On Friday afternoon, 20 carloads of women spread out in the still-battered neighborhoods of New Orleans for a prayer walk. NOBTS student and Mission Lab worker Hannah Stirling coordinated the event. Women prayed, picked up trash, distributed water and left behind a simple sign of their visit: a doorknob hanger read: “We prayed for you today.”
   

The walkers were also encouraged by former missionary Madelyn Edens, who encouraged women to walk and pray, even though they might not see the results. Other women remained on campus to pray, while others gathered in an interactive prayer room available throughout the event.
    

One of the walkers had the opportunity to lead one New Orleans resident to Christ. She left the experience with a new conviction that the Katrina-battered Crescent City should be rebuilt, both brick by brick and soul by soul. A second prayer walk took place later in the conference.
   

Friday night’s keynote speaker was NOBTS alumna Dorothy Patterson, the wife of Southwestern Baptist Theological Seminary President Paige Patterson and the sister of NOBTS President Chuck Kelley. During an in-depth study of Titus 2, Patterson outlined the basics needed by women who want to seriously teach God’s word.
    

Patterson urged the gathering to diligently prepare and saturate themselves in verse-by-verse Bible study in order to become spiritually mature women, able to teach with all Godly wisdom.
    

Saturday’s speaker, author Jackie Kendall shared a powerful testimony of how she was transformed by Christ after enduring a life of abuse, pain and suffering. She called the word “but” the “conjunction of dysfunction,” and challenged women to “stop arguing and make a difference in the world,” by an obedient, vigorous response to what she called, “God’s holy nudges.”
     

Kendall said of her life, “To forget and forgive is wonderful, but to be ‘fruitful in the place of suffering’ is the greatest blessing.”
    

Conference Coordinator Dr. Rhonda Kelley, wife of NOBTS President Chuck Kelley, then closed with an altar call.
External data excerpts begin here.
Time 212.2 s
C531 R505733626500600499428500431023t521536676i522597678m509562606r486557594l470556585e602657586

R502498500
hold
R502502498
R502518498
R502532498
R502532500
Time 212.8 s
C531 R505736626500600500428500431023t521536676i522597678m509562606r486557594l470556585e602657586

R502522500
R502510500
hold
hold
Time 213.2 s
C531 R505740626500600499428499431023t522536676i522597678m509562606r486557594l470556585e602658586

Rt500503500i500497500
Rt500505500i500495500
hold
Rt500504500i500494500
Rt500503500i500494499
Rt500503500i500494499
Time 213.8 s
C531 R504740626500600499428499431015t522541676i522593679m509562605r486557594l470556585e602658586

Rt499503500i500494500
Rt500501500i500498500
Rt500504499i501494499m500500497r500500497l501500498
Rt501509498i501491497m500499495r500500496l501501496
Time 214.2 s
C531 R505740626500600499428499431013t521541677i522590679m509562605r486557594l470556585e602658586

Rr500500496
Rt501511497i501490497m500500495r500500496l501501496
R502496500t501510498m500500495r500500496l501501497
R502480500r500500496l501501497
Women responded in response to God’s call on their lives.
     

During one of the WLC’s “Lagniappe Café” sessions, NOBTS faculty member Trish Hawley and a panel of other women’s ministry leaders got to the heart of the “Beyond Hearing” weekend: A willingness to cross the street –or the world – in obedience to God is the key to living out God’s word.
    

“Here at this seminary, we have the privilege to live and learn within the gates; but also to go beyond and cross the street to apply what we’ve learned immediately.”